For just once I would use ANAL/RMS/INT
DOWN
DOWN
DOWN KEY
DOWN INDEX
DOWN (rootbucket header)
By carefully reading the bucket header data you can find how many entries there are in the root bucket (bucket-size minus VBN Free Space Offset divided by Bucket Pointer Size).
DOWN (first lower lever index pointer)
NEXT (entries/2)

Now... with index compression it'll be tricky to decode the key value.
Do just do a
DOWN (middle index bucket header)
DOWN firs key value... not compressed!

In a program you could use:

Create a file KEY_0.FDL like
FILE; ORG SEQ
RECORD; FORMAT FIXED; SIZE xxx

That xxx would be the TOTAL KEY SIZE for the primary key.

Now
$CONV/TRUN/PAD/STAT/FDL=KEY_0 KEY_0.SEQ
$
$OPEN/READ keys KEY_0.SEQ
$middle="1234"
$middle[0,32] =
$READ/KEY=&middle keys middle_key
$SHOW SYMB middle_key
$CLOSE keys

The exact needs and feeds woudl of course define the optima solution.

It may involve walking the primary key index at level-1, through a special program bypassing RMS.

Hope this helps some,
Hein van den Heuvel (at gmail dot com)
HvdH Performance Consulting

Hein van den Heuvel · ‎06-15-2007

Ouch, bad spelling my first reply.
The biggest problem with the extract keys and divide that file by half is the suggestion of using the TKS, assuming the primary key starts at byte 0, which it does for 9-out-of-10 indexed files, but it does not have to!

It was indicated the key is segmented.
So the size needed really the last byte of the segment with the highest start position.

This may be a good chunk of the record.
In that case just use the whole record ?!

Please tell us which problem you are trying to solve, and why?
How often?
What are the data volumes involved?
Partitioning an overly large file?
Purging of old data?

Would it not be better to have a predictable, repeatable algortime?
Mayby something like all record before 1-1-2007 or customer 1,000,000 thru 2,000,000
or East and West.

Hein.

Dean McGorrill · ‎06-15-2007

hi Howard,
I suppose you could convert the indexed
file to what you want and let your fortran
at it.
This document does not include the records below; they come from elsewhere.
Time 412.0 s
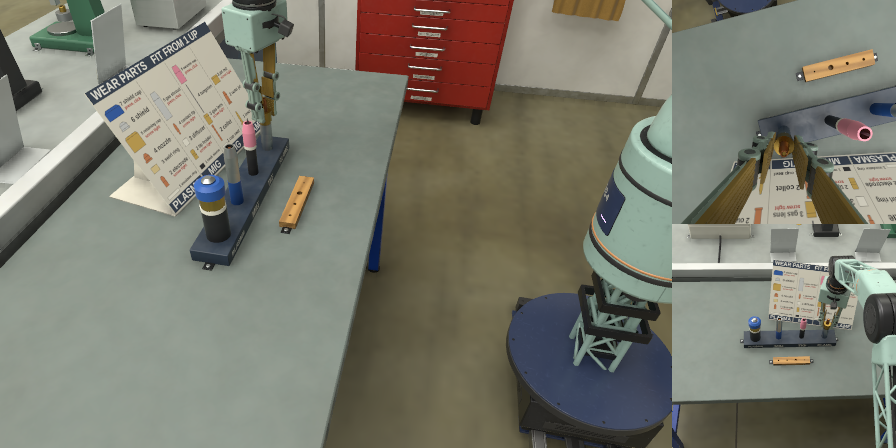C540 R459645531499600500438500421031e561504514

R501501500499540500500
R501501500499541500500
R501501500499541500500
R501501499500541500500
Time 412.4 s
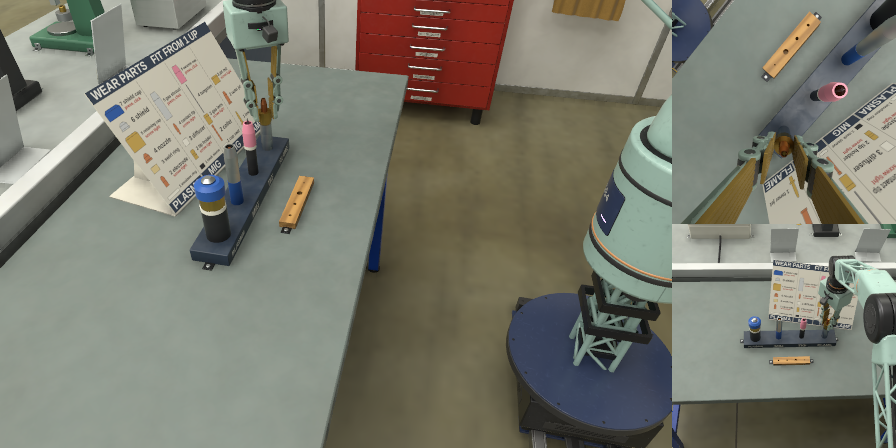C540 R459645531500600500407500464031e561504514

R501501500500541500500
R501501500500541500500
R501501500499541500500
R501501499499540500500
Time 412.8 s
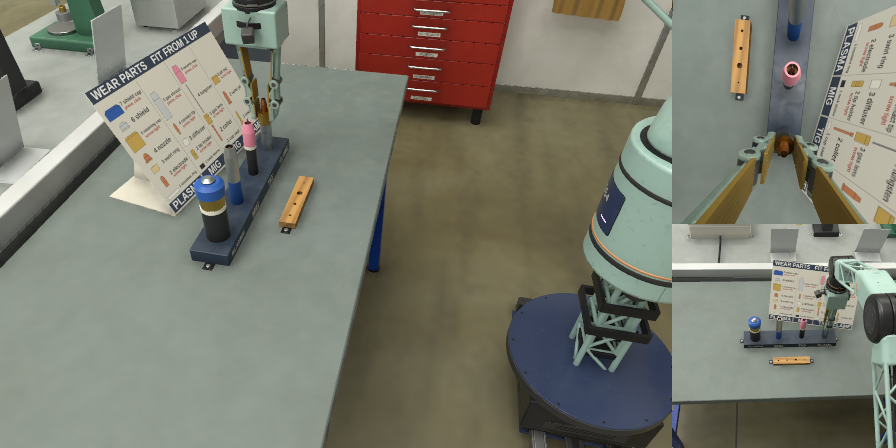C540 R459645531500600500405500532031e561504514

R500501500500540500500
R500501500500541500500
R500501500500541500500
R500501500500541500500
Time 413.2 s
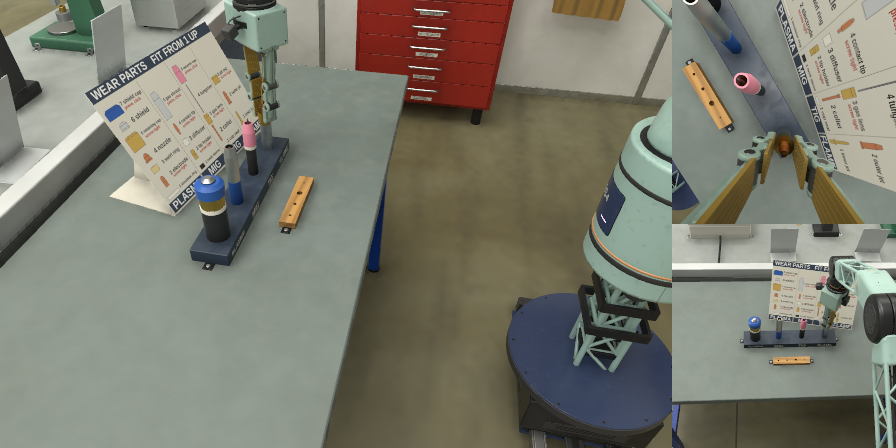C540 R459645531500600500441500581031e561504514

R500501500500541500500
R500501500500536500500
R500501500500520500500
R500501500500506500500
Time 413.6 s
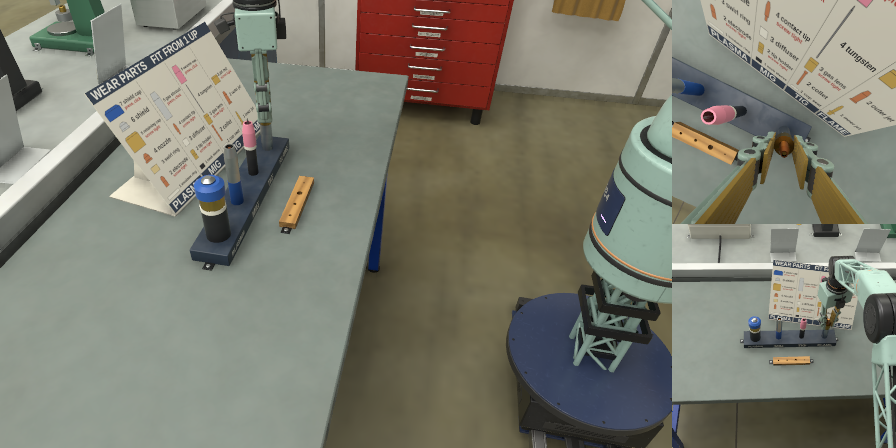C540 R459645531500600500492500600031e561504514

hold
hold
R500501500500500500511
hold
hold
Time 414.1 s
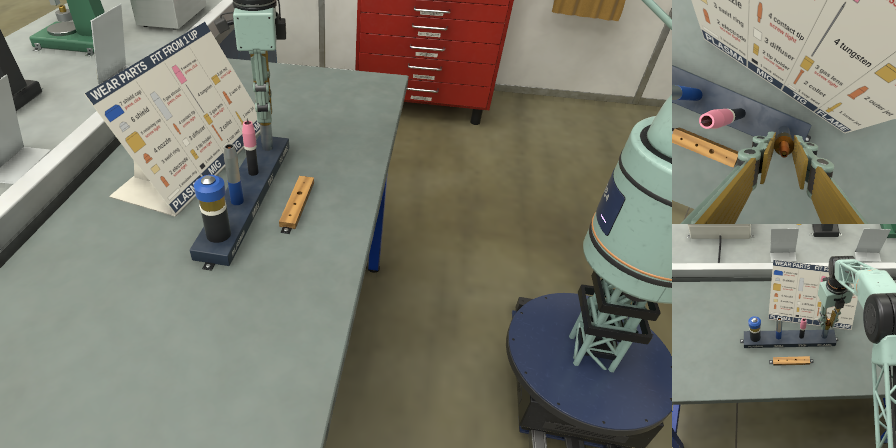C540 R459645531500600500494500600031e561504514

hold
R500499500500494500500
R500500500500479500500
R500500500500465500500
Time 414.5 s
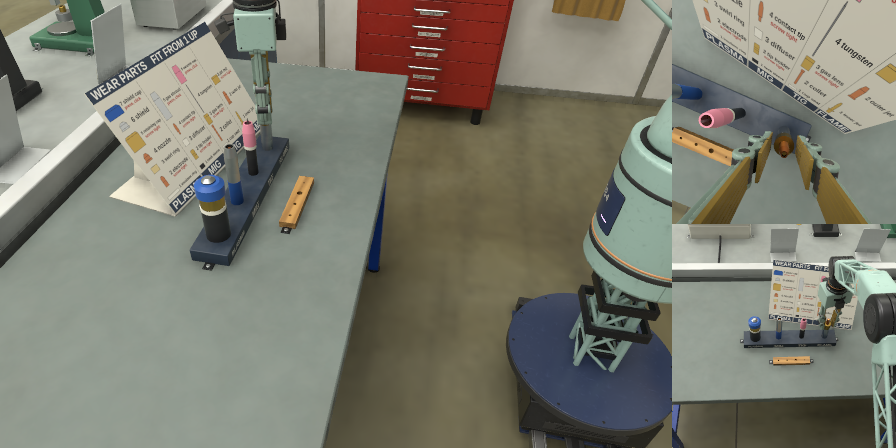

Hein's is an interesting approach.
Curious as to what you are trying to do
overall? -Dean

HDS · ‎06-15-2007

Hello.

In brief, I have an indexed ledger with the primary key consisting of the first 20 bytes of the 940 byte record, segmented into a 14 byte account and 6 byte fund.

The quantity of data ranges from 10,000 records up to 30million or more. We wish to perform some processing driven by this file. In doing so, the larger versions of this file are taking a substantial amount of time to process. (It is compute time processing that is the issue here. It is not the IO or RMS performance....I am sure.) One way to do divide the processing amongst multiple 'threads' (not using DECthreads...long story), is to have one process handle the first half of the file, and another process handle the second half of the file....we have 4 processors on the box.

This is not the only way to do this, but it seemed simple enough as long as we were able to open an indexed file sequentially with a direct access (by record number). However, as we found that this cannot be done (or at least we couldn't figure it out), we figured that we'd try alternatives.

Hope that this sheds some light on the task.

Many thanks,
-H-

Dean McGorrill · ‎06-15-2007

ok I see,
well if the key is alphabetical, you
could do something like this.. (eg in dcl)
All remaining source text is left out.